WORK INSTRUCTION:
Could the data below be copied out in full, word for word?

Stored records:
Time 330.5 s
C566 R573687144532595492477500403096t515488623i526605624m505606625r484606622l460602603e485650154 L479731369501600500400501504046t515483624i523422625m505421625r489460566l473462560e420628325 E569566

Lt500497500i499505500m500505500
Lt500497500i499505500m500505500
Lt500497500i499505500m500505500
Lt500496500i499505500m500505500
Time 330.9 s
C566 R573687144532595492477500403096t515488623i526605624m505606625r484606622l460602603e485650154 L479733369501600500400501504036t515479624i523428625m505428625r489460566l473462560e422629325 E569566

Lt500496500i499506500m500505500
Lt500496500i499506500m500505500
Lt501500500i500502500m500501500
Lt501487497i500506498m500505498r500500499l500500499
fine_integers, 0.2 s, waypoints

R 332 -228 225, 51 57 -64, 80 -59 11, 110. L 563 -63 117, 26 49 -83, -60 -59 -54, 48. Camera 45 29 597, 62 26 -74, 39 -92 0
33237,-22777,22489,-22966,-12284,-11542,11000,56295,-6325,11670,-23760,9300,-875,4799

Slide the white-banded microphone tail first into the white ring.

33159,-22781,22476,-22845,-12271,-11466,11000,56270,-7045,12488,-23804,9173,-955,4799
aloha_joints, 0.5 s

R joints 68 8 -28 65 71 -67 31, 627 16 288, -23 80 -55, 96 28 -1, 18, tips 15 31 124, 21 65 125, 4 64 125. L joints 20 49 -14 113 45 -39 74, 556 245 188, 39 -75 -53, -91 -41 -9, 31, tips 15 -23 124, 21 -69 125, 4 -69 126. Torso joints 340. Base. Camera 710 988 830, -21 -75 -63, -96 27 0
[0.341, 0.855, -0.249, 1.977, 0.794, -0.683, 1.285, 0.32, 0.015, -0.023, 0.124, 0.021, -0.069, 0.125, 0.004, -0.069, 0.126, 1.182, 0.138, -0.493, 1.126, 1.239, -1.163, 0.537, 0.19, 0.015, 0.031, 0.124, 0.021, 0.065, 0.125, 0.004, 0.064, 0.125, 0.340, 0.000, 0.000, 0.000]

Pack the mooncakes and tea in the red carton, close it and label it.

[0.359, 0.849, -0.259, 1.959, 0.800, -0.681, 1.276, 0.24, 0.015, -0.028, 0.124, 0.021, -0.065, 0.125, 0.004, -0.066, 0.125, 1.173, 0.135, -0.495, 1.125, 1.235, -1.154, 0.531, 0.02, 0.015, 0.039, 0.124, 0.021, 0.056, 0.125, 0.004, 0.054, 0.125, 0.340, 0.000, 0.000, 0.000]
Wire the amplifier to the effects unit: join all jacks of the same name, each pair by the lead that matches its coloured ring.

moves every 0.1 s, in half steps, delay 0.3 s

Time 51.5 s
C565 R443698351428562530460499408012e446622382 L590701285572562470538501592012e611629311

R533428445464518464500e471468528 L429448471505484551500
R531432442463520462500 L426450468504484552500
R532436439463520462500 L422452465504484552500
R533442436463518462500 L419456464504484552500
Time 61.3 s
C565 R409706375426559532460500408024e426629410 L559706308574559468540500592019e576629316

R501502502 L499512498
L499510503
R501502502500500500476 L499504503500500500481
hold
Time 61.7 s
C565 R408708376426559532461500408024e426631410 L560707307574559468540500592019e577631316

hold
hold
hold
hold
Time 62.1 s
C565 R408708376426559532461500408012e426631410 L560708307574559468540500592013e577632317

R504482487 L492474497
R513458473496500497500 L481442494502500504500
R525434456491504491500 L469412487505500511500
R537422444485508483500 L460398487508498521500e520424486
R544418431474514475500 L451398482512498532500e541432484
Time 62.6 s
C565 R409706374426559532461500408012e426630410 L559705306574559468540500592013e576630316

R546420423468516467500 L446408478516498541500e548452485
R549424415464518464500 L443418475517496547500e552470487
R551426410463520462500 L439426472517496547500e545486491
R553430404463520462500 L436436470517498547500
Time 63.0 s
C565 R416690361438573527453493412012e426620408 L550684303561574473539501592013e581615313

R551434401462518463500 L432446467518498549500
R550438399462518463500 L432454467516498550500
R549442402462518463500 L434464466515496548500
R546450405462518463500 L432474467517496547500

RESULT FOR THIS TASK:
Time 330.5 s
C566 R573687144532595492477500403096t515488623i526605624m505606625r484606622l460602603e485650154 L479731369501600500400501504046t515483624i523422625m505421625r489460566l473462560e420628325 E569566

Lt500497500i499505500m500505500
Lt500497500i499505500m500505500
Lt500497500i499505500m500505500
Lt500496500i499505500m500505500
Time 330.9 s
C566 R573687144532595492477500403096t515488623i526605624m505606625r484606622l460602603e485650154 L479733369501600500400501504036t515479624i523428625m505428625r489460566l473462560e422629325 E569566

Lt500496500i499506500m500505500
Lt500496500i499506500m500505500
Lt501500500i500502500m500501500
Lt501487497i500506498m500505498r500500499l500500499
fine_integers, 0.2 s, waypoints

R 332 -228 225, 51 57 -64, 80 -59 11, 110. L 563 -63 117, 26 49 -83, -60 -59 -54, 48. Camera 45 29 597, 62 26 -74, 39 -92 0
33237,-22777,22489,-22966,-12284,-11542,11000,56295,-6325,11670,-23760,9300,-875,4799

Slide the white-banded microphone tail first into the white ring.

33159,-22781,22476,-22845,-12271,-11466,11000,56270,-7045,12488,-23804,9173,-955,4799
aloha_joints, 0.5 s

R joints 68 8 -28 65 71 -67 31, 627 16 288, -23 80 -55, 96 28 -1, 18, tips 15 31 124, 21 65 125, 4 64 125. L joints 20 49 -14 113 45 -39 74, 556 245 188, 39 -75 -53, -91 -41 -9, 31, tips 15 -23 124, 21 -69 125, 4 -69 126. Torso joints 340. Base. Camera 710 988 830, -21 -75 -63, -96 27 0
[0.341, 0.855, -0.249, 1.977, 0.794, -0.683, 1.285, 0.32, 0.015, -0.023, 0.124, 0.021, -0.069, 0.125, 0.004, -0.069, 0.126, 1.182, 0.138, -0.493, 1.126, 1.239, -1.163, 0.537, 0.19, 0.015, 0.031, 0.124, 0.021, 0.065, 0.125, 0.004, 0.064, 0.125, 0.340, 0.000, 0.000, 0.000]

Pack the mooncakes and tea in the red carton, close it and label it.

[0.359, 0.849, -0.259, 1.959, 0.800, -0.681, 1.276, 0.24, 0.015, -0.028, 0.124, 0.021, -0.065, 0.125, 0.004, -0.066, 0.125, 1.173, 0.135, -0.495, 1.125, 1.235, -1.154, 0.531, 0.02, 0.015, 0.039, 0.124, 0.021, 0.056, 0.125, 0.004, 0.054, 0.125, 0.340, 0.000, 0.000, 0.000]
Wire the amplifier to the effects unit: join all jacks of the same name, each pair by the lead that matches its coloured ring.

moves every 0.1 s, in half steps, delay 0.3 s

Time 51.5 s
C565 R443698351428562530460499408012e446622382 L590701285572562470538501592012e611629311

R533428445464518464500e471468528 L429448471505484551500
R531432442463520462500 L426450468504484552500
R532436439463520462500 L422452465504484552500
R533442436463518462500 L419456464504484552500
Time 61.3 s
C565 R409706375426559532460500408024e426629410 L559706308574559468540500592019e576629316

R501502502 L499512498
L499510503
R501502502500500500476 L499504503500500500481
hold
Time 61.7 s
C565 R408708376426559532461500408024e426631410 L560707307574559468540500592019e577631316

hold
hold
hold
hold
Time 62.1 s
C565 R408708376426559532461500408012e426631410 L560708307574559468540500592013e577632317

R504482487 L492474497
R513458473496500497500 L481442494502500504500
R525434456491504491500 L469412487505500511500
R537422444485508483500 L460398487508498521500e520424486
R544418431474514475500 L451398482512498532500e541432484
Time 62.6 s
C565 R409706374426559532461500408012e426630410 L559705306574559468540500592013e576630316

R546420423468516467500 L446408478516498541500e548452485
R549424415464518464500 L443418475517496547500e552470487
R551426410463520462500 L439426472517496547500e545486491
R553430404463520462500 L436436470517498547500
Time 63.0 s
C565 R416690361438573527453493412012e426620408 L550684303561574473539501592013e581615313

R551434401462518463500 L432446467518498549500
R550438399462518463500 L432454467516498550500
R549442402462518463500 L434464466515496548500
R546450405462518463500 L432474467517496547500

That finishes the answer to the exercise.